Стучат в барабаны пионеры Нерехты. Ну что ж! Здравствуйте! Только дайте немного отдохнуть с дороги. Ладно?

* * *

В Нерехте ребят поселили в великолепной белой двухэтажной школе. Туда их привели местные пионеры. Привели и сказали: «Наши дорогие друзья–ленинградцы! Мы приветствуем вас! Пусть наш дом станет вашим домом!»

Очень красиво сказали пионеры Нерехты. Спасибо им!..

Итак, интернат разместился в школе. В бывших классах — кровати. Светло. И почти уютно. Почти — потому что очень уж скучно и грустно было на первых порах без пап и мам. Правда, дети храбрились. Старались не показывать друг другу свою тоску…

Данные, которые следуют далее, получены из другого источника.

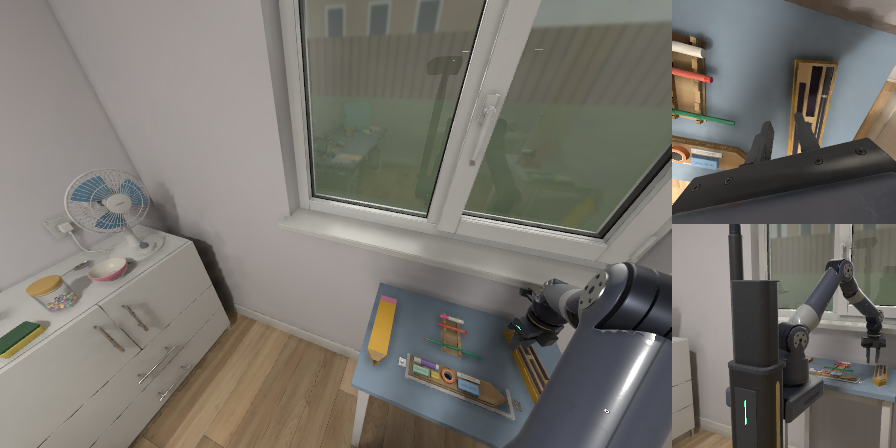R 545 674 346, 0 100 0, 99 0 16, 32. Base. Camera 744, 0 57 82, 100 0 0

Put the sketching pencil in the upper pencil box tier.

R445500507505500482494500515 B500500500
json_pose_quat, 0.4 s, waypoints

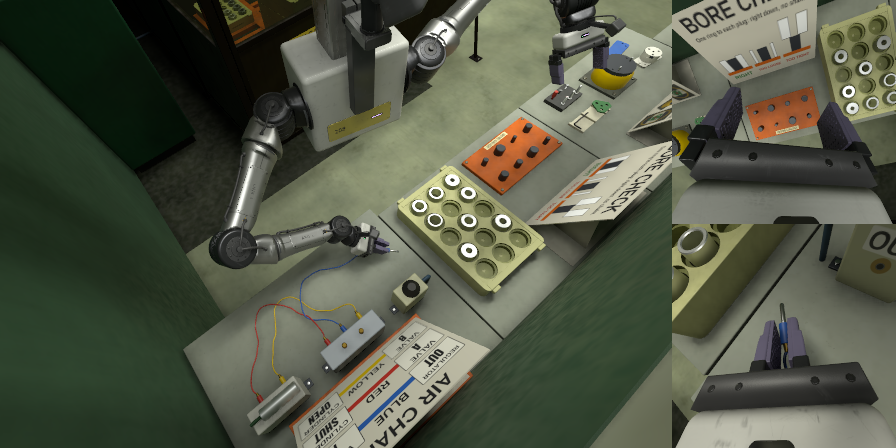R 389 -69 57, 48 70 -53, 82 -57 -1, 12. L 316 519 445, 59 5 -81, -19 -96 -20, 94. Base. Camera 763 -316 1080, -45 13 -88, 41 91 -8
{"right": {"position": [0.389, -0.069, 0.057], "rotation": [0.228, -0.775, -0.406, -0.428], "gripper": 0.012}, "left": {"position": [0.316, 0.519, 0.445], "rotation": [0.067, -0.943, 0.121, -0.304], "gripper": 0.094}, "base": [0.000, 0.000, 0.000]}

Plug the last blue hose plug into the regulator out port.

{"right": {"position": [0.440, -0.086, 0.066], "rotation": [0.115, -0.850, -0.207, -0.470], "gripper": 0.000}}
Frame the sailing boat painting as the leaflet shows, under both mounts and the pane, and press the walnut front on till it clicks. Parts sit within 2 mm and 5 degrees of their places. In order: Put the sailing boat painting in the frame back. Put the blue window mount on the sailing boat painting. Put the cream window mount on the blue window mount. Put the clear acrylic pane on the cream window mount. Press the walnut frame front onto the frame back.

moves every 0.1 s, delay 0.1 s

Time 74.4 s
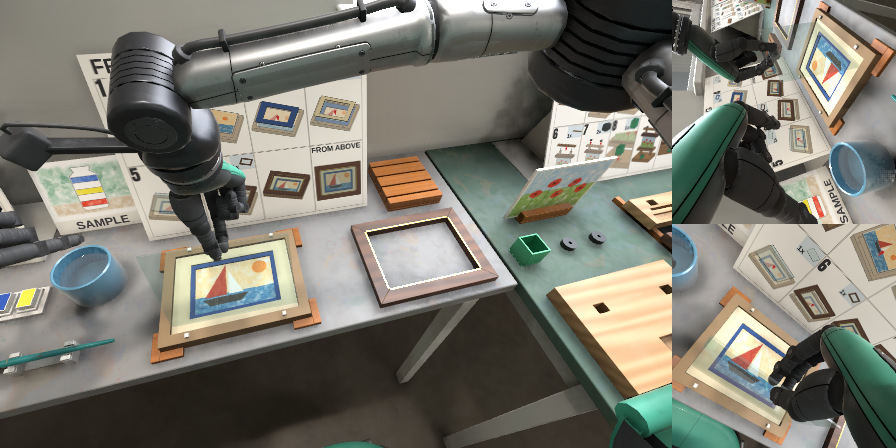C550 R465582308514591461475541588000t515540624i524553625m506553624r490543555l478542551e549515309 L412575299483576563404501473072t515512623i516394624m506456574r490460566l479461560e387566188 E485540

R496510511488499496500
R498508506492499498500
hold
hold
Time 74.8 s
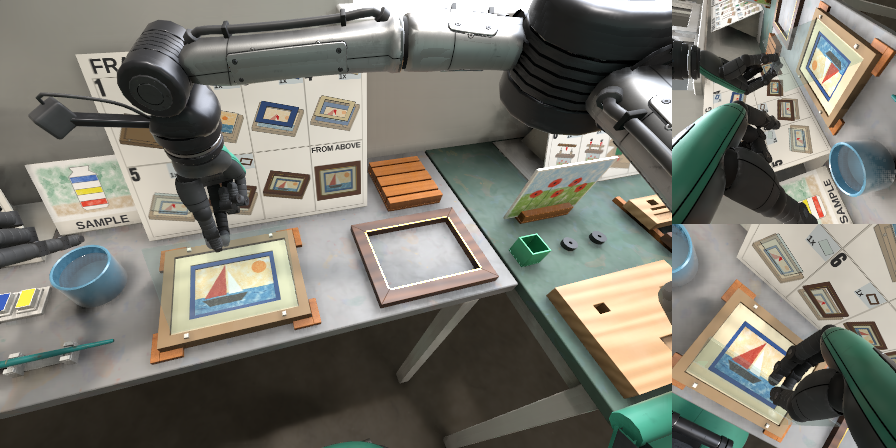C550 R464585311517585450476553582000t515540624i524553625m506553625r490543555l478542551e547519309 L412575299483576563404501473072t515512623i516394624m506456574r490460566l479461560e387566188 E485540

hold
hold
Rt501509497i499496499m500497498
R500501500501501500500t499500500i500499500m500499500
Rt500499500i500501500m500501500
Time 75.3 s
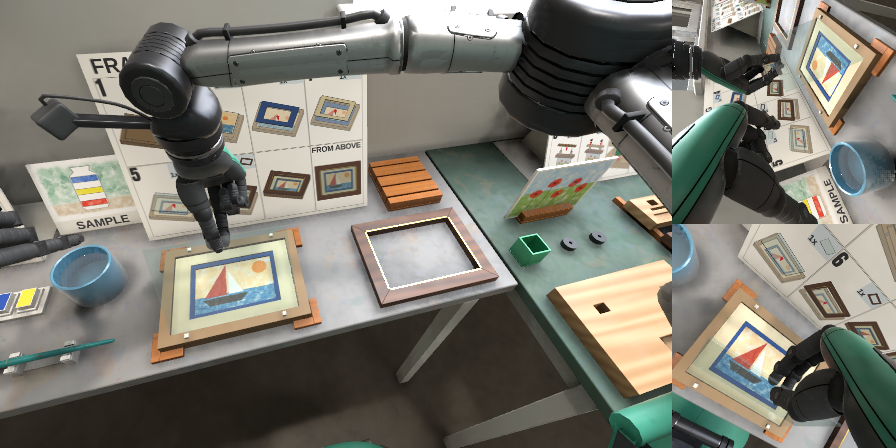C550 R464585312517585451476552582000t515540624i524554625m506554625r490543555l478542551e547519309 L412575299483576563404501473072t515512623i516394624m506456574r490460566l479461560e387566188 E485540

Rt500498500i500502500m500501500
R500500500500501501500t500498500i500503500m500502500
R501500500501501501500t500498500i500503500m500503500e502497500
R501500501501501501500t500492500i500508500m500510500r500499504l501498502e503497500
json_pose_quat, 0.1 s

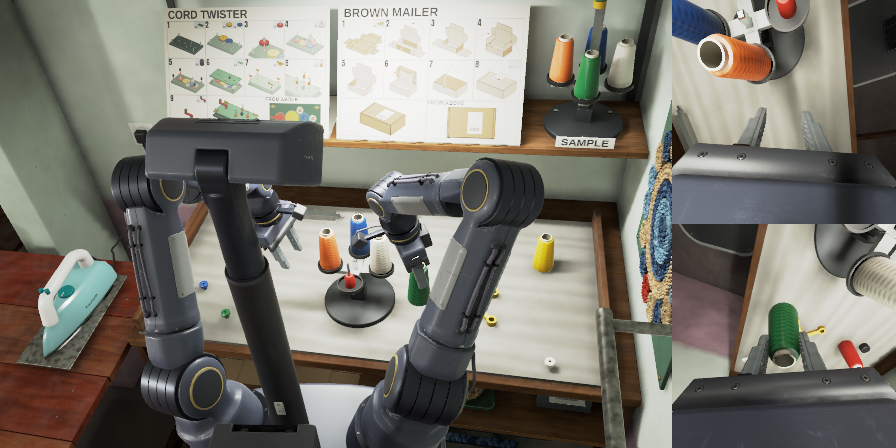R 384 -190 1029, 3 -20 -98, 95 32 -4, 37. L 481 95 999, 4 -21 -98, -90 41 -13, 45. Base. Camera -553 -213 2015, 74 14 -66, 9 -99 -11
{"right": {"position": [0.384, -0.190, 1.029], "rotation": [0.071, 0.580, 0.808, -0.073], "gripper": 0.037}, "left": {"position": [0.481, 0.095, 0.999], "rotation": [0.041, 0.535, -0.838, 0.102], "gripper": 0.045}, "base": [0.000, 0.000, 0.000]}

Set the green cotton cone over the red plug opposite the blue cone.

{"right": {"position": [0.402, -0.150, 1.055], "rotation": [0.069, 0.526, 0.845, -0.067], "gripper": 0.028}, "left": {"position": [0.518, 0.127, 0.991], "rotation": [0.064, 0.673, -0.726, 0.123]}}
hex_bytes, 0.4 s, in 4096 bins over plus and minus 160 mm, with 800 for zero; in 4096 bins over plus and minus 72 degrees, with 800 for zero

Наконец всех развели по комнатам. Одна из них, мальчишечья, была и грустной и веселой одновременно. Грустной — потому что лежал в ней тяжело больной Борька Колгушкин, туберкулезный мальчик лет десяти; веселой — потому что среди мальчишек все время вертелась смешная девчонка. Имя у нее было обыкновенное — Тамара, фамилия — Трегудова. Это была девчонка забавная. Тараторила без умолку о разных глупостях, но слушать ее было интересно.